Two weeks ago, my family and I went to Michigan for the weekend. The weather forecasters were predicting Hard Rain. Having been burned before, my husband and I set about preparing our basement for the inevitable flooding. It probably wasn't bad form to do so. The first time we ever got water in our basement, we were up in Michigan; so, for symmetry's sake, our basement would probably flood again while we were in Michigan. Because I live in a novel and everything happens for a reason.
Yesterday, I made the mistake of turning on the WGN news at noon while I was folding laundry. And there was Tom Skilling, gleefully predicting that Chicago would detach itself from the rest of Illinois, float up the lake for a while, and become part of Michigan's Upper Peninsula. He warned of basketball-sized hail and winds that could take down a 50-year-old oak tree like a five-year-old pushing over his toddler sister.
And I bought into it. Of course I did. Because I was writing most of the afternoon and had Twitter open and saw people posting about "derechos*" and battening down their hatches. So I battened down mine.
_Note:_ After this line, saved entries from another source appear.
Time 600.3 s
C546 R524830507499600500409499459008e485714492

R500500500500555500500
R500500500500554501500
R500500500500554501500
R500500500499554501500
Based on the weather reports, I wasn't sure exactly how to batten my hatches, though. Was I going to get the flooding, or was the dead tree on my parkway which I've reported to the city of Chicago THREE TIMES in the past nine months going to come crashing through my roof? So I did a combo battening. I rolled up the rugs in the basement, made sure that nothing perishable was on the floor (except for the rocking horse I've been trying to get rid of for some time now). Then I turned a laundry basket into a survival kit, complete with a radio (with EIGHT new C batteries; this thing must be powerful), canned food, can opener (foresight), bottled water, bandages, paper towels (they're always useful), dog biscuits, and (for Mom) Pirate's Booty and a fully charged Kindle.
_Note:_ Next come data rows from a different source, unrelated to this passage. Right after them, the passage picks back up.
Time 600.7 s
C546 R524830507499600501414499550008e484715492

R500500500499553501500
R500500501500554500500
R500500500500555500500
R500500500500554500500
Things started to get really eerie looking around six o'clock. The kids and I ate dinner and then I shuffled them down to the basement to do some puzzles and play with the Photo Booth ap on my computer. I kept running upstairs to look out the window. There were a few drops of rain, then a lot more rain for about five minutes, then nothing. It started to get lighter. But I knew it wasn't over yet because TWITTER.
So we went back into the basement. We watched The Middle, yes, The Middle. I laughed once, I think. And then the scroll across the bottom of the screen said that the severe weather watches for Cook County were pretty much over. We had survived the brutal onslaught of...about fifteen minutes' worth of precipitation.
Now, I know that there are areas of Chicagoland and its exurbs that got it a lot worse than we did. I know there were tornados and big-ass (technical term) hail. But I had spent half the day worrying for a bit of rain and a couple claps of thunder.
So, next time, sure I'll be prepared. I won't scoff at the weather reports, because, like I said, I live in a novel and everything has a purpose and the time I don't take precautions is the time I have to row away from my house in a canoe that I will buy this weekend for just that inevitability. I will continue to roll up my rugs because that's easier than carrying them around when they're wet (and they've been wet three times in the past five years; hundred years rain, my ass).
But I'm going to stop freaking out. Many years ago, in the dark ages before Twitter, we got rain and we went about our days. We hid in the basement when the sirens went off or when the National Weather Service broke into our favorite shows and told us to "Get the hell downstairs." Basically what I'm saying is, I'm going to try to start worrying only when there's something to worry about.
*Do we really need another weather term for something that basically never happens? It's the equivalent of sportscasters making sure we know that this is the first time two original six hockey teams that start with B and whose cities have large Irish populations have met in the Stanley Cup since the Middle Ages.